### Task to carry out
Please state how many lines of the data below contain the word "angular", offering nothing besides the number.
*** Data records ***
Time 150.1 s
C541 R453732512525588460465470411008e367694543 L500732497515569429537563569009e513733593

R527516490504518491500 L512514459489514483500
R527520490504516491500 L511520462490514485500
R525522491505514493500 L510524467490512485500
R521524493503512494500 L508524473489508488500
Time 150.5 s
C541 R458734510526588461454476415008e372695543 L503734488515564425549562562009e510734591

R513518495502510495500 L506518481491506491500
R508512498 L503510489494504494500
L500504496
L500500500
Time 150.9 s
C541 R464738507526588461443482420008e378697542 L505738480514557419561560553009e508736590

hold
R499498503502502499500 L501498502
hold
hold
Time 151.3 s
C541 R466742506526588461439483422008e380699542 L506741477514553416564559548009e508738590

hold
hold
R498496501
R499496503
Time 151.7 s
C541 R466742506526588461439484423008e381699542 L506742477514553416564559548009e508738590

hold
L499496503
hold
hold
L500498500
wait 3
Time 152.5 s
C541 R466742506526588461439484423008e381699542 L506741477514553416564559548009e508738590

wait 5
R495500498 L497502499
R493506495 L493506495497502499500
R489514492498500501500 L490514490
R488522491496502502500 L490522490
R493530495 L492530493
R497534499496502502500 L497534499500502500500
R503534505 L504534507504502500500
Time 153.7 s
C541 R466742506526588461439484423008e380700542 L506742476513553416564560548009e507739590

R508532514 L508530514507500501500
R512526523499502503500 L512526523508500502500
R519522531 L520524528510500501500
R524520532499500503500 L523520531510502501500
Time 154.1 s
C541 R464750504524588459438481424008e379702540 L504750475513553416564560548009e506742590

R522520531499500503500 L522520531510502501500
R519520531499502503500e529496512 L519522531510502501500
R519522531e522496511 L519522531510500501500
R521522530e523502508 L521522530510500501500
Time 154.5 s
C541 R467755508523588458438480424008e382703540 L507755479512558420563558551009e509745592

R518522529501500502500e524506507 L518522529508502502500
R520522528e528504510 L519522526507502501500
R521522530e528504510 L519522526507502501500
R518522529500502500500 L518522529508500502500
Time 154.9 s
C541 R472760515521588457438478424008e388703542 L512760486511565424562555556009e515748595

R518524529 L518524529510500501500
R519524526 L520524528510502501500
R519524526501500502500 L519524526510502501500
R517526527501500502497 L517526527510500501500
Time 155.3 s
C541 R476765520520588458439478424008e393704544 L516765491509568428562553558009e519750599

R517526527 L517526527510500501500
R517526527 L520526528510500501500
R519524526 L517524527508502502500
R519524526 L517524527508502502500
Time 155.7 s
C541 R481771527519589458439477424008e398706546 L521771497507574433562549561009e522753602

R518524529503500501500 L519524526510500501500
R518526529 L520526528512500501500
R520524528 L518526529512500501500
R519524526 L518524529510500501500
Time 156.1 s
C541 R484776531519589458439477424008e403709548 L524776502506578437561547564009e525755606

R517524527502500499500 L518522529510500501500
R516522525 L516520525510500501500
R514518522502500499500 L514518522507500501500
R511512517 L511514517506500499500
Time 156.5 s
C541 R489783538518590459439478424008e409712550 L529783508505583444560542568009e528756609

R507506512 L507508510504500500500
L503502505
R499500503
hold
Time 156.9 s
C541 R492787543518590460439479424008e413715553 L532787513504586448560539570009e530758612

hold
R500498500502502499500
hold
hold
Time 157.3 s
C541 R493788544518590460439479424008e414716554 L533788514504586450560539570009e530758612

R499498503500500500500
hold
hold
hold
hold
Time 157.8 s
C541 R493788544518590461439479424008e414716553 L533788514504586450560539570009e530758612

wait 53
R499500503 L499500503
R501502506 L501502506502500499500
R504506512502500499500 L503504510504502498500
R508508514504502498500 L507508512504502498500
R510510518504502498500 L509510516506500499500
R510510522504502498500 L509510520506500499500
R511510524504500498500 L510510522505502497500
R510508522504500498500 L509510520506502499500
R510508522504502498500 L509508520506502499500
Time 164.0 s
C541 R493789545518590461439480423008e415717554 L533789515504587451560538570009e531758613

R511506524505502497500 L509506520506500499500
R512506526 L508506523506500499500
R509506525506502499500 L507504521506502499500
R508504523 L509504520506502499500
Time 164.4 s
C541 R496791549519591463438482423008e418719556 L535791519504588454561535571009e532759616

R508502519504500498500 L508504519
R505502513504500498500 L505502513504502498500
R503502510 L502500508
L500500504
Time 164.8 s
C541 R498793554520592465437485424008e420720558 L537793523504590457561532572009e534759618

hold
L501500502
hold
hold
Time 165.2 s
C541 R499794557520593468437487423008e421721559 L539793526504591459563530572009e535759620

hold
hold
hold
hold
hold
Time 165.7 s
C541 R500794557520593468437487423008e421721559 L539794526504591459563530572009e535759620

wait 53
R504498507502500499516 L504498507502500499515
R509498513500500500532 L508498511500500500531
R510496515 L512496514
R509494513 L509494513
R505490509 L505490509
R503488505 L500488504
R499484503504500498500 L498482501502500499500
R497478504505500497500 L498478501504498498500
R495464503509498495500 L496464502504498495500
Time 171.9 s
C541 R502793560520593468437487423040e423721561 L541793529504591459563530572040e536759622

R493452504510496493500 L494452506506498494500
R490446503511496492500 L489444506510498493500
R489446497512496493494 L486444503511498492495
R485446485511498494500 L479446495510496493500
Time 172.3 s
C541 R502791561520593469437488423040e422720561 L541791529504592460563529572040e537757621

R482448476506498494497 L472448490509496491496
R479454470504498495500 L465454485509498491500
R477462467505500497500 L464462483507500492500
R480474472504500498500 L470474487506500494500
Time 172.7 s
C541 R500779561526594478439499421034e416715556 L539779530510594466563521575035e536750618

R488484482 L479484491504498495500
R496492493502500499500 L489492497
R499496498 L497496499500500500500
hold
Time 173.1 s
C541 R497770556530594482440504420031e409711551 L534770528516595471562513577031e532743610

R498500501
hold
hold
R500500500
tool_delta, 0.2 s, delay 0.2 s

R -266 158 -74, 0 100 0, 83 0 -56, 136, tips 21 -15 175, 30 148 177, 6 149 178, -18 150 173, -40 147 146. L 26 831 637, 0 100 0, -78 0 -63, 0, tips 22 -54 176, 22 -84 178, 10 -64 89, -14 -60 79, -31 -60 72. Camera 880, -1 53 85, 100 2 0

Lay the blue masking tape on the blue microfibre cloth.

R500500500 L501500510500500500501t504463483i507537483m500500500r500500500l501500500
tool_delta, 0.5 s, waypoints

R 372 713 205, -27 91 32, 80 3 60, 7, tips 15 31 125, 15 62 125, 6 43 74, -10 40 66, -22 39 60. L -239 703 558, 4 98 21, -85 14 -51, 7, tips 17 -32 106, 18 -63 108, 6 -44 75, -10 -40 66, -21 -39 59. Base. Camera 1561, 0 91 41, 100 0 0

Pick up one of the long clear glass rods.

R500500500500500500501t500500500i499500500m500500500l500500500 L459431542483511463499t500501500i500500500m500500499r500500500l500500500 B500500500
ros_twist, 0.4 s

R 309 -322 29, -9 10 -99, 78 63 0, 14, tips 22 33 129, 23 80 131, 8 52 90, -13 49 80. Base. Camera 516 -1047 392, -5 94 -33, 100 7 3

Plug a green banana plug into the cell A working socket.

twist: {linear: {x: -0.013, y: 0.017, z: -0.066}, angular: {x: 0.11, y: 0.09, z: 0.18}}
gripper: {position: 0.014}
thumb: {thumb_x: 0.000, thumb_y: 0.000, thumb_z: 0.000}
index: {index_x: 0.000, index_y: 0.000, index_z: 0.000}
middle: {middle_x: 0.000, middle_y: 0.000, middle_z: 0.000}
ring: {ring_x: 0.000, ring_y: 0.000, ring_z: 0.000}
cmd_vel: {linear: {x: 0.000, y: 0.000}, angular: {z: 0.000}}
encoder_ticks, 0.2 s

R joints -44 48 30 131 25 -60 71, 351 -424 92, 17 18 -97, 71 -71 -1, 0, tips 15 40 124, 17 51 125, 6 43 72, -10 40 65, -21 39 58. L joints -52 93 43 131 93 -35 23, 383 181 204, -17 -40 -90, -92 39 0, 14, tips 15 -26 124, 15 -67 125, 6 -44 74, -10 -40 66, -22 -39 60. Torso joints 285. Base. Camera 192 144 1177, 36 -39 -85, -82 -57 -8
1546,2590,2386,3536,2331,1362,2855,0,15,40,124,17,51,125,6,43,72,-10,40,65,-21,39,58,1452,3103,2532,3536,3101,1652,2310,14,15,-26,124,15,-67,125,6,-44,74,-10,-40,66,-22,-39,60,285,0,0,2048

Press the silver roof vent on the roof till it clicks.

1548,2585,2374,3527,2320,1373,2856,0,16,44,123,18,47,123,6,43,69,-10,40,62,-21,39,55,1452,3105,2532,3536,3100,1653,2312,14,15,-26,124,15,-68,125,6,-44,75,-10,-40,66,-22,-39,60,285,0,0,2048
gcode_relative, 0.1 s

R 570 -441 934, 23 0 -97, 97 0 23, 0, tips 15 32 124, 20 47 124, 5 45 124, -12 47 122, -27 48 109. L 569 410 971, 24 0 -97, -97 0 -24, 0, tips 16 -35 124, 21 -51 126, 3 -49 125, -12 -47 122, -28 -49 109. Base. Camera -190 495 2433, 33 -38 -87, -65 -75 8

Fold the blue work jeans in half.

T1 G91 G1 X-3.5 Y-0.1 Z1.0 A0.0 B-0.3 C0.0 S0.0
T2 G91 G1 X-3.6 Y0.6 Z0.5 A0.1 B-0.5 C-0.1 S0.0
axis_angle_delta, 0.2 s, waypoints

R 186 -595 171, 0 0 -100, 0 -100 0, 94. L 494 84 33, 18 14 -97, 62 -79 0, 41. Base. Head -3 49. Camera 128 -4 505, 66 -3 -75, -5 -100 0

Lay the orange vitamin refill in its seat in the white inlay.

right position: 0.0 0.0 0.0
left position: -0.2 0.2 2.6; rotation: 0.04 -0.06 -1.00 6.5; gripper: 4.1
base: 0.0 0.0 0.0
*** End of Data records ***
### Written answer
2